Elle repensait toujours à la base, elle y était entrée comme on entre en religion de tout son corps et toute son âme. Sa pensée était là-bas, elle revivait et se torturait des petits riens qui jalonnaient son quotidien, des mots gentils, des sourires. Et puis son abandon total entre ses mains quand il était malade ou blessé. La totale confiance qu’il lui faisait. Elle savait tout de lui, pas un pouce de son corps ne lui était étranger, et pourtant, elle n’était que son médecin. Elle pouvait le toucher, panser ses plaies, lui tenir la main, lui faire tous les soins nécessaires, mais elle n’avait pas le droit de franchir la barrière. A la base il était le colonel O’Neill, mais dans son cœur il était Jack. Elle se demandait combien de temps elle pourrait tenir à se consumer ainsi.
Oh cet espoir qui ne voulait pas mourir.
Quelques jours plus tard une force inconnue la poussa à aller voir Jack dans son chalet. Carolina  n’avait pas besoin de la carte, elle connaissait la route par cœur.
Elle arrêta sa voiture assez loin, pour prendre son temps, réfléchir avant peut-être de franchir une étape. Elle ne savait pas du tout l’accueil qu’elle recevrait. Il pouvait être très dur en paroles quelquefois, elle en avait fait les frais quand il lui avait jeté à la tête son QI de 145. Cela l’avait atteinte beaucoup plus profondément qu’elle ne l’avait laissé voir. D’ailleurs, elle n’avait rien laissé voir du tout.

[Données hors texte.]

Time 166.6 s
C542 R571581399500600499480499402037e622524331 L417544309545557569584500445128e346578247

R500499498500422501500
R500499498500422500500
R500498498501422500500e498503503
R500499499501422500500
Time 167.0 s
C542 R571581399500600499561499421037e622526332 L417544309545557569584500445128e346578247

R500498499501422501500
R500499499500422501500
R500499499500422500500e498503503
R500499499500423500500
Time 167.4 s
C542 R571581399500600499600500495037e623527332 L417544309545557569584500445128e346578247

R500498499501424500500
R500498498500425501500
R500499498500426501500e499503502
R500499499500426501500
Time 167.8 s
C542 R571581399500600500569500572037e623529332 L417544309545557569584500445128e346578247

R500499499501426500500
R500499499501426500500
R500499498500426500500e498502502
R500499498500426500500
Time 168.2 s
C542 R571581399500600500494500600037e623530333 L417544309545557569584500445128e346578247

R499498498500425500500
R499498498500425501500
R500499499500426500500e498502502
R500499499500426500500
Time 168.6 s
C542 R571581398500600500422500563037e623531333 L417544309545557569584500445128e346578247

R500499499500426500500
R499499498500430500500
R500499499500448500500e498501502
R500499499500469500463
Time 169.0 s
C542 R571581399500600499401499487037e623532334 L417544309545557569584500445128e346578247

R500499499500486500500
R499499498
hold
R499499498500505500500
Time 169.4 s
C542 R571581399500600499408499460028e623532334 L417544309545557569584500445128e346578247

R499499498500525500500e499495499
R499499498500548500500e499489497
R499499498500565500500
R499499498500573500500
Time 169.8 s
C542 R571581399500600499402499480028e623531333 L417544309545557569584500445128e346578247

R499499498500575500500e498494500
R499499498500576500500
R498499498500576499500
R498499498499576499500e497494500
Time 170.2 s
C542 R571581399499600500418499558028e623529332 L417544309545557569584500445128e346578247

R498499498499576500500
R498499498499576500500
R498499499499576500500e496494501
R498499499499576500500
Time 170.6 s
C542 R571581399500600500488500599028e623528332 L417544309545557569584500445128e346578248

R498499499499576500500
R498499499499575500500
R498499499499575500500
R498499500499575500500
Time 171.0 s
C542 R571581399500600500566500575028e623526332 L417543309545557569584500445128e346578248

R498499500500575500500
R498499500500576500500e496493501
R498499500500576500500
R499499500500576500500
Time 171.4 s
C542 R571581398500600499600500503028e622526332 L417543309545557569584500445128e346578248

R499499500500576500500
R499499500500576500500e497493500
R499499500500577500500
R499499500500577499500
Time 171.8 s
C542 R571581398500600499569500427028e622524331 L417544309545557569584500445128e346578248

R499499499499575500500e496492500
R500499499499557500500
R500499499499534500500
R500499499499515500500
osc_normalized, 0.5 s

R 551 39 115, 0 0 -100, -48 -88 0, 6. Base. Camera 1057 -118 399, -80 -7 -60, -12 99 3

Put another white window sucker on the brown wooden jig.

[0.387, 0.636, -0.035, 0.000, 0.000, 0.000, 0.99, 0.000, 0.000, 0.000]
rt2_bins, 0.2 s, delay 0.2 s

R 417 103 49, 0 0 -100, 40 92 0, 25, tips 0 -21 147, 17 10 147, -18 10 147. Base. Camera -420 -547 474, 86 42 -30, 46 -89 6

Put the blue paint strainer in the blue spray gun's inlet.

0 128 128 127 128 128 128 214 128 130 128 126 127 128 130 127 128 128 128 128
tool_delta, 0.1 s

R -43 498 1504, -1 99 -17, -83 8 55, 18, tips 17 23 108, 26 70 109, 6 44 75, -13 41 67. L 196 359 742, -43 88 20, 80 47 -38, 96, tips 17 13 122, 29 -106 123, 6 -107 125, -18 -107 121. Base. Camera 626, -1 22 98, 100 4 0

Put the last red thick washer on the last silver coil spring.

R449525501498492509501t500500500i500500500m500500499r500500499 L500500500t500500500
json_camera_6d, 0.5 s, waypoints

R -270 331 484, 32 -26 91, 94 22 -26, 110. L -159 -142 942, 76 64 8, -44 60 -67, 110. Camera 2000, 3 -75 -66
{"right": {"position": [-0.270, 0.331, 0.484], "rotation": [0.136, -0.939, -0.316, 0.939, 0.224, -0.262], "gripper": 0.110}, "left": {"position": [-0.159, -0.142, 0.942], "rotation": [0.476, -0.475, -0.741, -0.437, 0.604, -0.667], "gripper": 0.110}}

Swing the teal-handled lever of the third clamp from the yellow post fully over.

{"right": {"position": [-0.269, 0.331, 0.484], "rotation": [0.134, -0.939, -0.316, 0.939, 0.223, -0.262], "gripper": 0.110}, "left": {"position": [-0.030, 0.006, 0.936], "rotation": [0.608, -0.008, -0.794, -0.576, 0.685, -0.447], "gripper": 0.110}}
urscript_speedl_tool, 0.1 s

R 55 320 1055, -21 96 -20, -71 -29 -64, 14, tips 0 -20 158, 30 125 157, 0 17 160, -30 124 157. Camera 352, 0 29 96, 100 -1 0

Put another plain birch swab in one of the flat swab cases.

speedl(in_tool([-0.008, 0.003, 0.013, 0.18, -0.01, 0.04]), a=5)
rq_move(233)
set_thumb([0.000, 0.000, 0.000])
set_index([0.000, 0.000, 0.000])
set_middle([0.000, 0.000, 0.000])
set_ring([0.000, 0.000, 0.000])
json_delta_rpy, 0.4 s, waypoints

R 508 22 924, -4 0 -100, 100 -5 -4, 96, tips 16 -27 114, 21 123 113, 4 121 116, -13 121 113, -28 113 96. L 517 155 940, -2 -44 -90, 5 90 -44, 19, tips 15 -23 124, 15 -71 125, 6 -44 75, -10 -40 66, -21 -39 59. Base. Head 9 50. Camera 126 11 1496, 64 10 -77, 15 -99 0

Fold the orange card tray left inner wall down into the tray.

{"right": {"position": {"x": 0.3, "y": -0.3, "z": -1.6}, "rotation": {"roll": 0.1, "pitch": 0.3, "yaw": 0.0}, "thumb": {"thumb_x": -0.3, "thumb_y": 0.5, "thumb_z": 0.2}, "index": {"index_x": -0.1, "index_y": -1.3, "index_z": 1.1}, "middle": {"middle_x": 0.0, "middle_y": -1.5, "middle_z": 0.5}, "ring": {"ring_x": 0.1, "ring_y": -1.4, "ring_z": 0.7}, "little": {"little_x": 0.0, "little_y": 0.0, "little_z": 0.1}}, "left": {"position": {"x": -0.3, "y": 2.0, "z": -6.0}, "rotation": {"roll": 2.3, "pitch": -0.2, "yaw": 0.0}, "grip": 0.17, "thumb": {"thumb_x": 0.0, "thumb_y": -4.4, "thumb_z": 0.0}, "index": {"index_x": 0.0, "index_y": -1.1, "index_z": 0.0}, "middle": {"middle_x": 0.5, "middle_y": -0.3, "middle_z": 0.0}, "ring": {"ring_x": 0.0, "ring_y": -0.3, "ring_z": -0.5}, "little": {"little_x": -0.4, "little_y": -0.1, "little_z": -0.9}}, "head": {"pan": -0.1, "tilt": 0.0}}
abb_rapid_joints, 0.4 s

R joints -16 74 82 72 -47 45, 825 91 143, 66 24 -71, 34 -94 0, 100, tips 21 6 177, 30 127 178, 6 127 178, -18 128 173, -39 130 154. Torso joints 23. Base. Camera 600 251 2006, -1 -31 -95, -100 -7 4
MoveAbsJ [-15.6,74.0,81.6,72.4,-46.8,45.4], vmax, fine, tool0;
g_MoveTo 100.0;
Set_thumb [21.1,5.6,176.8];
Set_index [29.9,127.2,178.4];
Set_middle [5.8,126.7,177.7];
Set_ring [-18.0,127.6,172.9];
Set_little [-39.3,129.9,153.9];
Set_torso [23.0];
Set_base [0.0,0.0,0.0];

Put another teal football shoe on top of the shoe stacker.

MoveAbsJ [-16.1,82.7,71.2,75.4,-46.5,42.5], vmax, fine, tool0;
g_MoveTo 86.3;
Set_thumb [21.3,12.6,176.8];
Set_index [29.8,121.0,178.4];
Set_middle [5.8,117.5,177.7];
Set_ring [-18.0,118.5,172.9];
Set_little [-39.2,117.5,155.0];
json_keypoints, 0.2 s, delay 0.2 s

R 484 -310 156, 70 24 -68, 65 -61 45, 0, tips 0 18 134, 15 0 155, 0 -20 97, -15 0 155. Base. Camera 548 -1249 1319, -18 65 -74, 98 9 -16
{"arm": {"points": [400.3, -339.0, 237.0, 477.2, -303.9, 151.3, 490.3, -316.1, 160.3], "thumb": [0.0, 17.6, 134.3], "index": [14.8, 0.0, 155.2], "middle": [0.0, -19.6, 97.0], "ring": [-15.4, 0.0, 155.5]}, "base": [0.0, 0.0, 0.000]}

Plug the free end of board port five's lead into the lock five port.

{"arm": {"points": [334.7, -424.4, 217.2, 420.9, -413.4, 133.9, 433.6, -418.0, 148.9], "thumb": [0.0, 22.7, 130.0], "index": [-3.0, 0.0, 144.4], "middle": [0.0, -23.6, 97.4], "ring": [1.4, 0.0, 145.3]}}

La journée était chaude, c’était l’heure de la mi-journée où tout fait halte. Aucun bruit de la civilisation ne parvenait jusqu’ici. L’eau jaillissante des cascades rafraîchissait l’air immobile et brûlant. Au virage suivant c’était le silence. Carolina comprenait pourquoi le colonel aimait tant cet endroit. Un lieu si calme pour se ressourcer. Un lieu pour oublier une vie si difficile parfois.
Elle l’aperçut de loin. Il était devant la maison, un chalet de rondins, rudimentaire. Elle le voyait de dos, il était en short et torse nu. Tenue très inhabituelle chez lui, mais qui était naturelle dans un tel endroit. Le chalet était planté au bord d’un petit lac ou un ponton avançait dans l’eau verte où se miraient les noirs sapins. Elle ralentit, il ne l’avait pas encore vue. Elle dut faire crisser son pas car il se retourna brusquement. Il mit sa main en visière car elle s’avançait dans le soleil.
Elle s’arrêta à quelques mètres de lui et fut accueillie par un brusque :
            -Qu’est ce que vous foutez là !
Elle faillit prendre ses jambes à son cou mais continua d’avancer. Son cœur battait comme un tambour, elle balbutia une pauvre excuse :
            -J’étais dans les parages,… mon père a une maison pas loin d’ici, et je me suis dit que … Elle bafouillait.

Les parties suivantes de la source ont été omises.